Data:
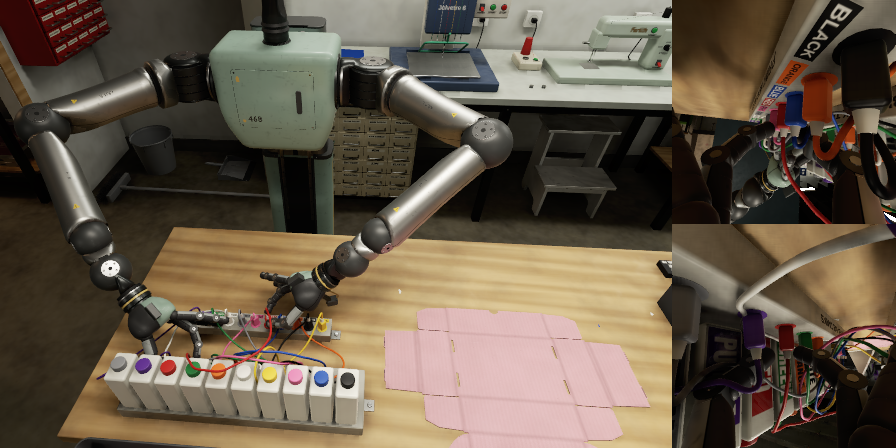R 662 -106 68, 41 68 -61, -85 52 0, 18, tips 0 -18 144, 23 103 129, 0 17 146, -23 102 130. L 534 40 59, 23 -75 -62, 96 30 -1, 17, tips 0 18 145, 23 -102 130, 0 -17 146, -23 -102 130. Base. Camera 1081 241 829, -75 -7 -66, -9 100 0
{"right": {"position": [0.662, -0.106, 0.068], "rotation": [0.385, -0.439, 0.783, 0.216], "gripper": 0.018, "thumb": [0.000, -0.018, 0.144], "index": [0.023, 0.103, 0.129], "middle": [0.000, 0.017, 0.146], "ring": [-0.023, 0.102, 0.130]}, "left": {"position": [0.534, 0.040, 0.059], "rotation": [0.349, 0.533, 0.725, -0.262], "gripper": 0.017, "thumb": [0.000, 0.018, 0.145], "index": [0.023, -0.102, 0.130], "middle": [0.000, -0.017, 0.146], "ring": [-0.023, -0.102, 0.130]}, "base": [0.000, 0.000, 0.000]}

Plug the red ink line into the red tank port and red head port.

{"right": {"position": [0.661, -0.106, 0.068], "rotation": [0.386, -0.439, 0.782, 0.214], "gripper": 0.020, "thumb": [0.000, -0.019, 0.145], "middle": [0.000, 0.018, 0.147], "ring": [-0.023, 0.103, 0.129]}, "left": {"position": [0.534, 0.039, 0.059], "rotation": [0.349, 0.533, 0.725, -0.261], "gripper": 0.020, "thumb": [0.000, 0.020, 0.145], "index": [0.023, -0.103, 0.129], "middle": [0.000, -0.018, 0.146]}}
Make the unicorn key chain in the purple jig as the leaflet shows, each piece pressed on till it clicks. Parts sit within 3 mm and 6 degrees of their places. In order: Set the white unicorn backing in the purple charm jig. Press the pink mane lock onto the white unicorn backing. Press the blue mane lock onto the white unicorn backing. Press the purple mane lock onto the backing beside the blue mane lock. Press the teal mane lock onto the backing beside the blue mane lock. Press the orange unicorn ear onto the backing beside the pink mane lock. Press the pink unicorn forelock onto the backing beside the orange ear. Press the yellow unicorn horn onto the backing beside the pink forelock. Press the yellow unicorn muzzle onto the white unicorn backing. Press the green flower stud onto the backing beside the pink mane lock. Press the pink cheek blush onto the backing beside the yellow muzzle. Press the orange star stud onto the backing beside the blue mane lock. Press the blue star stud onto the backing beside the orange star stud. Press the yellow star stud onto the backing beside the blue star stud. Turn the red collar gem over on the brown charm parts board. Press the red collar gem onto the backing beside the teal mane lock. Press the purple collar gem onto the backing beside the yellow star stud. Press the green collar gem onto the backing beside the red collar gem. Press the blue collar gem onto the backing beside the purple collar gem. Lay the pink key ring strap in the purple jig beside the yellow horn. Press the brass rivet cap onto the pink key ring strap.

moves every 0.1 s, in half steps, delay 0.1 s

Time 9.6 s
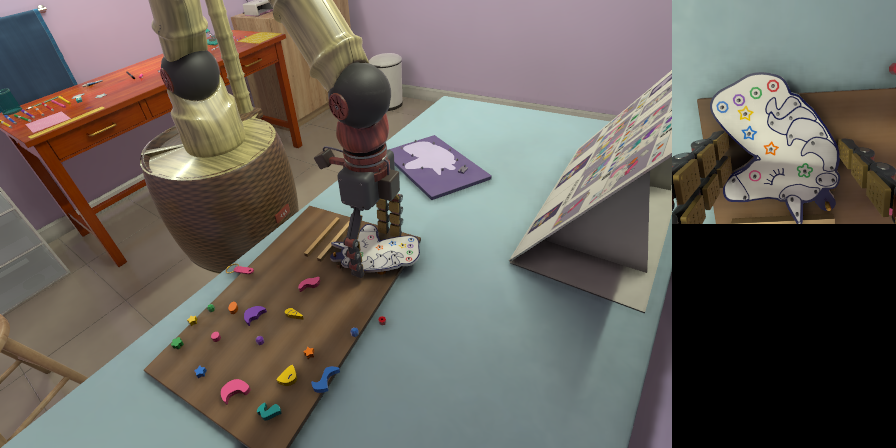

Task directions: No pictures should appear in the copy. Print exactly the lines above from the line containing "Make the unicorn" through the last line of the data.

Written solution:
Make the unicorn key chain in the purple jig as the leaflet shows, each piece pressed on till it clicks. Parts sit within 3 mm and 6 degrees of their places. In order: Set the white unicorn backing in the purple charm jig. Press the pink mane lock onto the white unicorn backing. Press the blue mane lock onto the white unicorn backing. Press the purple mane lock onto the backing beside the blue mane lock. Press the teal mane lock onto the backing beside the blue mane lock. Press the orange unicorn ear onto the backing beside the pink mane lock. Press the pink unicorn forelock onto the backing beside the orange ear. Press the yellow unicorn horn onto the backing beside the pink forelock. Press the yellow unicorn muzzle onto the white unicorn backing. Press the green flower stud onto the backing beside the pink mane lock. Press the pink cheek blush onto the backing beside the yellow muzzle. Press the orange star stud onto the backing beside the blue mane lock. Press the blue star stud onto the backing beside the orange star stud. Press the yellow star stud onto the backing beside the blue star stud. Turn the red collar gem over on the brown charm parts board. Press the red collar gem onto the backing beside the teal mane lock. Press the purple collar gem onto the backing beside the yellow star stud. Press the green collar gem onto the backing beside the red collar gem. Press the blue collar gem onto the backing beside the purple collar gem. Lay the pink key ring strap in the purple jig beside the yellow horn. Press the brass rivet cap onto the pink key ring strap.

moves every 0.1 s, in half steps, delay 0.1 s

Time 9.6 s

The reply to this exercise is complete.